Background: The impact of ongoing efforts to improve the "chain of survival" for out-of-hospital cardiac arrest (OHCA) is unclear. The objective of this study was to evaluate the incremental effect of changes in prehospital emergency care on survival after OHCA.

Methods And Results: This prospective, population-based observational study involved consecutive patients with OHCA from May 1998 through December 2006. The primary outcome measure was 1-month survival with favorable neurological outcome. Multiple logistic regression analysis was used to assess factors that were potentially associated with better neurological outcome. Among 42,873 resuscitation-attempted adult OHCAs, 8782 bystander-witnessed arrests of presumed cardiac origin were analyzed.

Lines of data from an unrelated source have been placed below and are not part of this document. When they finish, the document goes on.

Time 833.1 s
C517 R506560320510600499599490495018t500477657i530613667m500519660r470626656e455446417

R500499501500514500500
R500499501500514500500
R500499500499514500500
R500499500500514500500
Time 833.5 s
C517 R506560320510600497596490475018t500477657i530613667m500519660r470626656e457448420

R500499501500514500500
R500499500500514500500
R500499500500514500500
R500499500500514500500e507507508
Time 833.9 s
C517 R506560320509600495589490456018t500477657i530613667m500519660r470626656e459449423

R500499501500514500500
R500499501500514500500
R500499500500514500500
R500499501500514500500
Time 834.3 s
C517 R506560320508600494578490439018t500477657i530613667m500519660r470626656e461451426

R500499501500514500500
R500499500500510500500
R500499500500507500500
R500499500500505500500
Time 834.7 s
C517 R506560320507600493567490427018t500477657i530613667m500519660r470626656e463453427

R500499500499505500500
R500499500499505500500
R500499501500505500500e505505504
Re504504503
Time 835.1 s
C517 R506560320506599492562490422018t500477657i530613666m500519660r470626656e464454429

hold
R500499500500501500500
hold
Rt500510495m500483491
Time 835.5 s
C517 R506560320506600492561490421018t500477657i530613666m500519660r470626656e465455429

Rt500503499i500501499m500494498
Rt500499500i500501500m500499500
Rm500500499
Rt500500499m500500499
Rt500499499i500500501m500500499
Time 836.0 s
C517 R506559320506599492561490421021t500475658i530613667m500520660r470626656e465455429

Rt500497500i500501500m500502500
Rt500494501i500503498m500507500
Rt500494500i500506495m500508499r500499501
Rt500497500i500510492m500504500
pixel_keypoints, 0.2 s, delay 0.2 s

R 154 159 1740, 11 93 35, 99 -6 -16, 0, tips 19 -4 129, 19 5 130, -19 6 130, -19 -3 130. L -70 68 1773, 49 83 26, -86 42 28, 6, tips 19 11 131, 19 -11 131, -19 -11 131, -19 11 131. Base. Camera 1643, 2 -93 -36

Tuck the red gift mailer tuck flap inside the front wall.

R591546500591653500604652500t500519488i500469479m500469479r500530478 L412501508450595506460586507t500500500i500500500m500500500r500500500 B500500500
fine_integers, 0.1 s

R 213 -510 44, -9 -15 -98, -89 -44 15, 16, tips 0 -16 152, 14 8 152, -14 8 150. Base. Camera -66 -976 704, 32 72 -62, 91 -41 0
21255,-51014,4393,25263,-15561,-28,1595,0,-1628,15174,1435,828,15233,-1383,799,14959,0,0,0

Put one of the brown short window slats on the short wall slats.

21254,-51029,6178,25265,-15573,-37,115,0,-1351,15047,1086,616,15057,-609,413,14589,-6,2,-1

The median time interval from collapse to call for medical help, first cardiopulmonary resuscitation, and first shock shortened from 4 (interquartile range [IQR] 2 to 11) to 2 (IQR 1 to 5) minutes, from 9 (IQR 5 to 13) to 7 (IQR 3 to 11) minutes, and from 19 (IQR 13 to 22) to 9 (IQR 7 to 12) minutes, respectively. Neurologically intact 1-month survival after witnessed ventricular fibrillation increased from 6% (6/96) to 16% (49/297; P<0.001). Among all witnessed OHCAs, earlier cardiopulmonary resuscitation (odds ratio per minute 0.89, 95% confidence interval 0.85 to 0.93) and earlier intubation (odds ratio per minute 0.96, 95% confidence interval 0.94 to 0.99) were associated with better neurological outcome. For ventricular fibrillation, only earlier shock was associated with better outcome (odds ratio 0.84, 95% confidence interval 0.80 to 0.88).

Conclusions: Data from a large, population-based cohort demonstrate a continuous increase in OHCA survival with improvement in the chain of survival. The incremental benefit of early advanced care on OHCA survival is also suggested.